Most multi-day treks depart from the edge of Jaisalmer’s old city, near the iconic golden sandstone fort. Your guides meet you at dawn and lead you out into the Thar Desert. The route passes through remote desert villages and open dunes, with the fort visible again on the horizon as you return on the final day.
Is a camel trek good for couples?
It is one of the best experiences in India for couples travelling without children. The long, slow rhythm of the ride, with hours of open desert, uninterrupted conversation and no schedules, creates the kind of time together that is hard to find anywhere else. Evenings around the fire under a Milky Way sky are extraordinary.
What is the That desert like to ride through?
The Thar spreads out in shades of amber, ochre and pale gold. The dunes roll in long slow swells like a fossilised sea. The only sounds are the soft crunch of hooves in sand. The sky is enormous and painfully blue. Most people who ride through it understand quite quickly why people have fallen in love with deserts for centuries.

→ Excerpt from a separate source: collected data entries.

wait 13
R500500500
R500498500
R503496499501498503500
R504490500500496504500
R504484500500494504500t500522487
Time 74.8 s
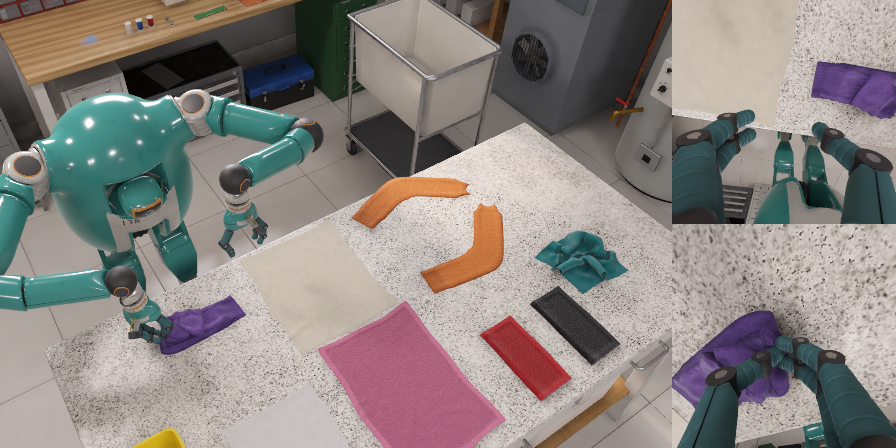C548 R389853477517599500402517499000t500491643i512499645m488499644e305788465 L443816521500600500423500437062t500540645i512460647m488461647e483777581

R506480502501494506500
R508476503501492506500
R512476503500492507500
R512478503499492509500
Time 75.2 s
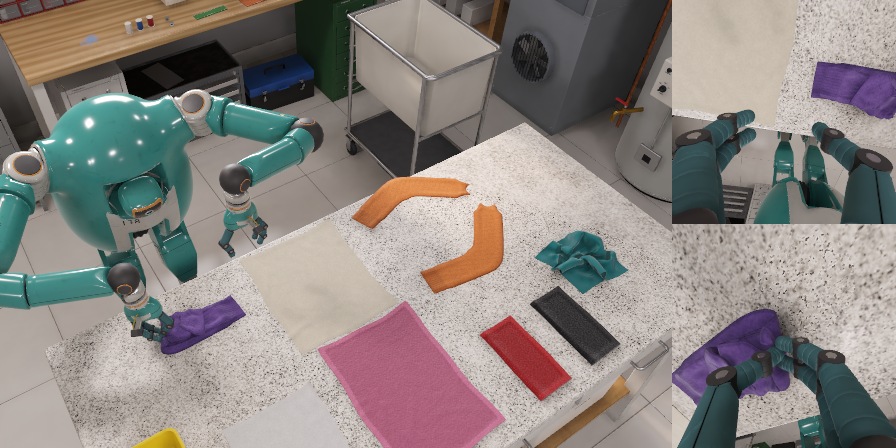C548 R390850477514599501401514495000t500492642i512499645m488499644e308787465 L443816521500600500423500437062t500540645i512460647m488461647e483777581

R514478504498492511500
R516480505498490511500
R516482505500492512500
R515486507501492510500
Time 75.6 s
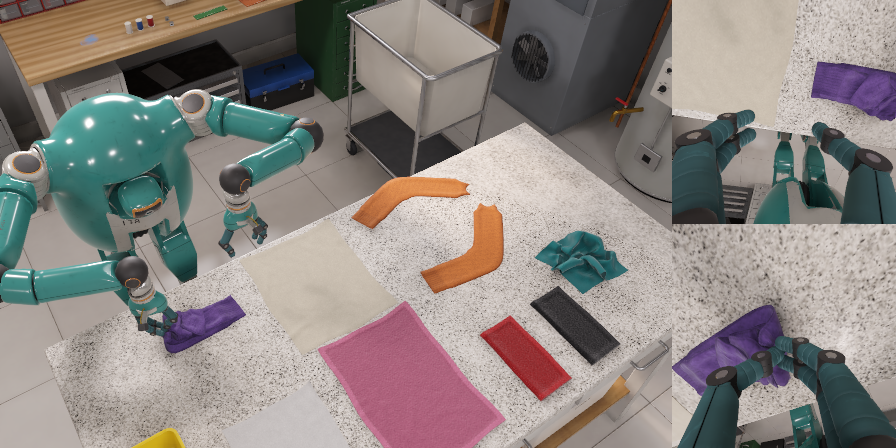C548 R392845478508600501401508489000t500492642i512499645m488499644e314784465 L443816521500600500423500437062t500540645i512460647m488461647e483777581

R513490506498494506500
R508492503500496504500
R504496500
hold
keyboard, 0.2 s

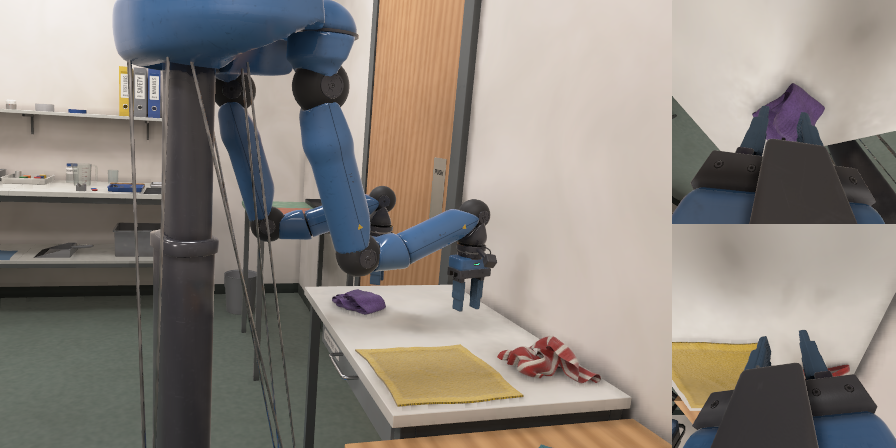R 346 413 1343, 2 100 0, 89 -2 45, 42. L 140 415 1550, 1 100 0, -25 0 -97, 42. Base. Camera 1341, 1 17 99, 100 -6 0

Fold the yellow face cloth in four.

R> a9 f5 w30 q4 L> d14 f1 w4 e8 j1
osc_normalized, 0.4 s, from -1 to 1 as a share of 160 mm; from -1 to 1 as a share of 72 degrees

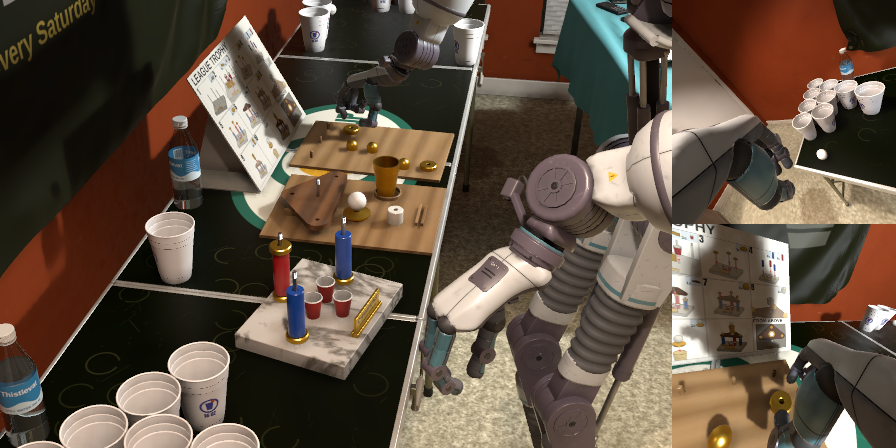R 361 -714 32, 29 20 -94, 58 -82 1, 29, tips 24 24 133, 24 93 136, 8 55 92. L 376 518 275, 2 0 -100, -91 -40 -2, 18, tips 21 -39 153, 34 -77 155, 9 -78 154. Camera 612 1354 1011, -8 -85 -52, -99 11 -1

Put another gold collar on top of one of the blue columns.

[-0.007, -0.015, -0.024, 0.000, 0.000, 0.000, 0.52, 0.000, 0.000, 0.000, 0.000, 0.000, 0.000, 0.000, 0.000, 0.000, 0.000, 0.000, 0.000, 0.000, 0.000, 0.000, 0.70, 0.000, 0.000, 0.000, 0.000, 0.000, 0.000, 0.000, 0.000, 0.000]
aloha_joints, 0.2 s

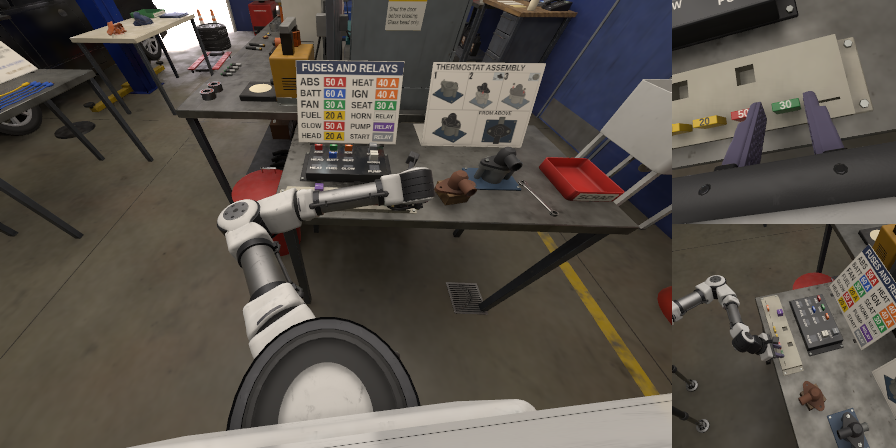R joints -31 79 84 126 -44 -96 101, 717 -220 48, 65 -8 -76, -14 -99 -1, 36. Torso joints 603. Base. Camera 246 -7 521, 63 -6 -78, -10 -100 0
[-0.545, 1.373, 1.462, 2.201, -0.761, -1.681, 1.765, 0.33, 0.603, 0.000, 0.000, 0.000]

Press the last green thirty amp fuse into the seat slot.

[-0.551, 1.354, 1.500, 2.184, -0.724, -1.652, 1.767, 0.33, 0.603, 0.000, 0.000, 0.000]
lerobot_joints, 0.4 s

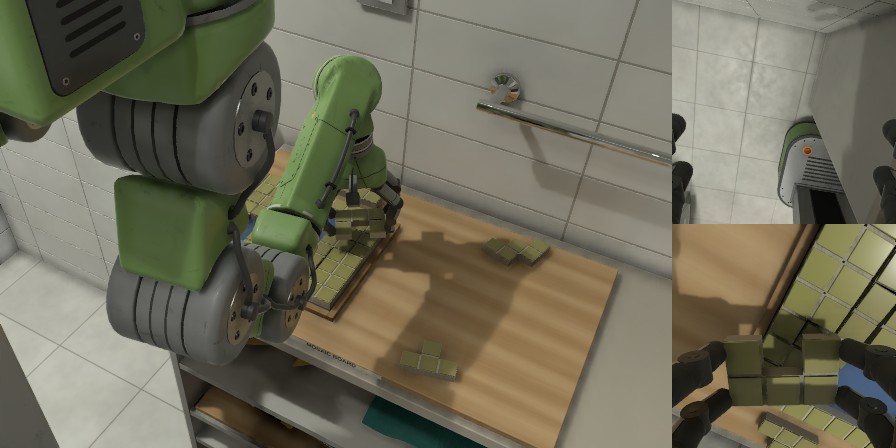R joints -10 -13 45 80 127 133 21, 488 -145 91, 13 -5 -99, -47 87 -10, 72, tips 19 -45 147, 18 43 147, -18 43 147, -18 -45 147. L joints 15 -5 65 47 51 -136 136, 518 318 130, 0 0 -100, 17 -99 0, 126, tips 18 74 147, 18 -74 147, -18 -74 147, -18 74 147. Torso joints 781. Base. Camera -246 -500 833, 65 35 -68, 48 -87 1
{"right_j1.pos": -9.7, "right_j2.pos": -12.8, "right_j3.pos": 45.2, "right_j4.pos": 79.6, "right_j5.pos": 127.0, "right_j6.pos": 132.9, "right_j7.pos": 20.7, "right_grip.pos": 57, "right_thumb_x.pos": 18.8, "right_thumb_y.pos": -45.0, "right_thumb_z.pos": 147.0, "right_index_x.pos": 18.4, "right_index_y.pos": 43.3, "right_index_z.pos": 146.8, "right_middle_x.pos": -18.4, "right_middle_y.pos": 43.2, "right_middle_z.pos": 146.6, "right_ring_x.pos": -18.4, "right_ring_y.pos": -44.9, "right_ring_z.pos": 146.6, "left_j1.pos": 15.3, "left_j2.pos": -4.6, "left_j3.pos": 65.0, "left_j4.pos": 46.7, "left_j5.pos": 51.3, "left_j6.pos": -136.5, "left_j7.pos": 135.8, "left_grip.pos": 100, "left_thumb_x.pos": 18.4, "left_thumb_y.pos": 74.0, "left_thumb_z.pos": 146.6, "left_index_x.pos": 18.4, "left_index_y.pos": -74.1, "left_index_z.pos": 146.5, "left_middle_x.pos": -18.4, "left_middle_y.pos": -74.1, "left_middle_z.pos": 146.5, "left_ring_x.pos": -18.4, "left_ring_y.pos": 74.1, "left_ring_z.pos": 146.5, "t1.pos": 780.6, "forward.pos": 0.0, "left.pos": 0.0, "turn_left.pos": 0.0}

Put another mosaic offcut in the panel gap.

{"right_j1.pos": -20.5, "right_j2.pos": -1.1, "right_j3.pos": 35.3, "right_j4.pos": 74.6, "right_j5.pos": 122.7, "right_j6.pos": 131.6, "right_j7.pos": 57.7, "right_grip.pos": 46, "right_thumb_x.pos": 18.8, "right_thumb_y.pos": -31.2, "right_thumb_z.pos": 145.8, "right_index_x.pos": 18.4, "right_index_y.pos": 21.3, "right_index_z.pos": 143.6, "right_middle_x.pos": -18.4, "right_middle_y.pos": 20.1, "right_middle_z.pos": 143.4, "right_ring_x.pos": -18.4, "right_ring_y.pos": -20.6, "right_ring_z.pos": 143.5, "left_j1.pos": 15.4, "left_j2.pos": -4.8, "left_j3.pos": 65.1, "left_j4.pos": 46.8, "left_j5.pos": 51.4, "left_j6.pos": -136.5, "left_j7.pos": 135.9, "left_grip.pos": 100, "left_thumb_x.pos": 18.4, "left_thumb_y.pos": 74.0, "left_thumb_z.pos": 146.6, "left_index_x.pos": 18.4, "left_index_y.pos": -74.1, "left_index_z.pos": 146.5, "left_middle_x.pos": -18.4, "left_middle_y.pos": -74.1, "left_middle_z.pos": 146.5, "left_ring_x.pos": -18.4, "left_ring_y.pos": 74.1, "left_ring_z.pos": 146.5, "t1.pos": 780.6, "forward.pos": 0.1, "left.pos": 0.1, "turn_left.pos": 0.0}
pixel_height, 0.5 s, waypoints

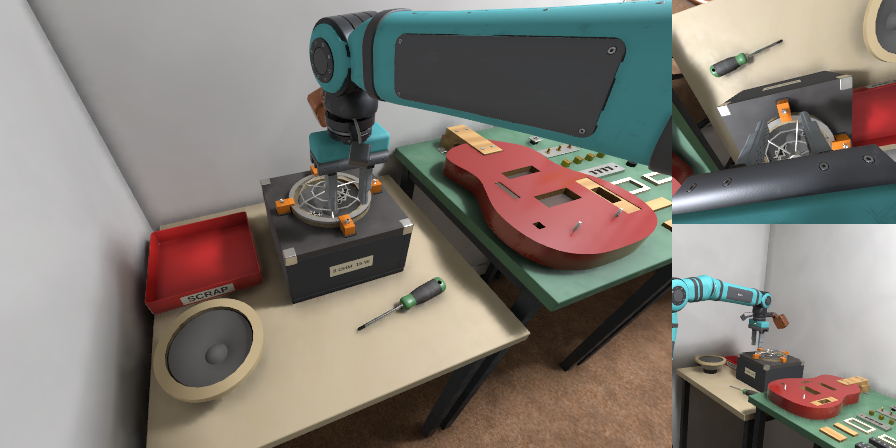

Is a Jaisalmer camel trek part of a larger Rajasthan itinerary?
It can be, and it works beautifully as the centrepiece of a longer trip. A 12-day Rajasthan itinerary typically combines Jaipur, Jodhpur, Udaipur and Jaisalmer, saving the camel trek for last as the journey’s most memorable experience. You can find the full route on our Rajasthan itinerary page.
What camera should I bring on a camel treck?
A mirrorless camera is the ideal choice for a desert trek. Mirrorless cameras are lighter and more compact than traditional DSLRs, which matters enormously when every gram lives on camelback, yet they deliver professional image quality capable of capturing the extraordinary light conditions of the Thar — the golden hour glow, the star-filled nights, the vast amber dunes at midday. They also tend to perform well in dusty environments. We recommend the Canon EOS R50 Mirrorless Camera as a versatile, travel-friendly option that handles everything from wide landscape shots to close portraits of your guides and camels. Bring a dust-proof bag or cover, and keep a spare battery — cold desert nights drain power faster than you expect.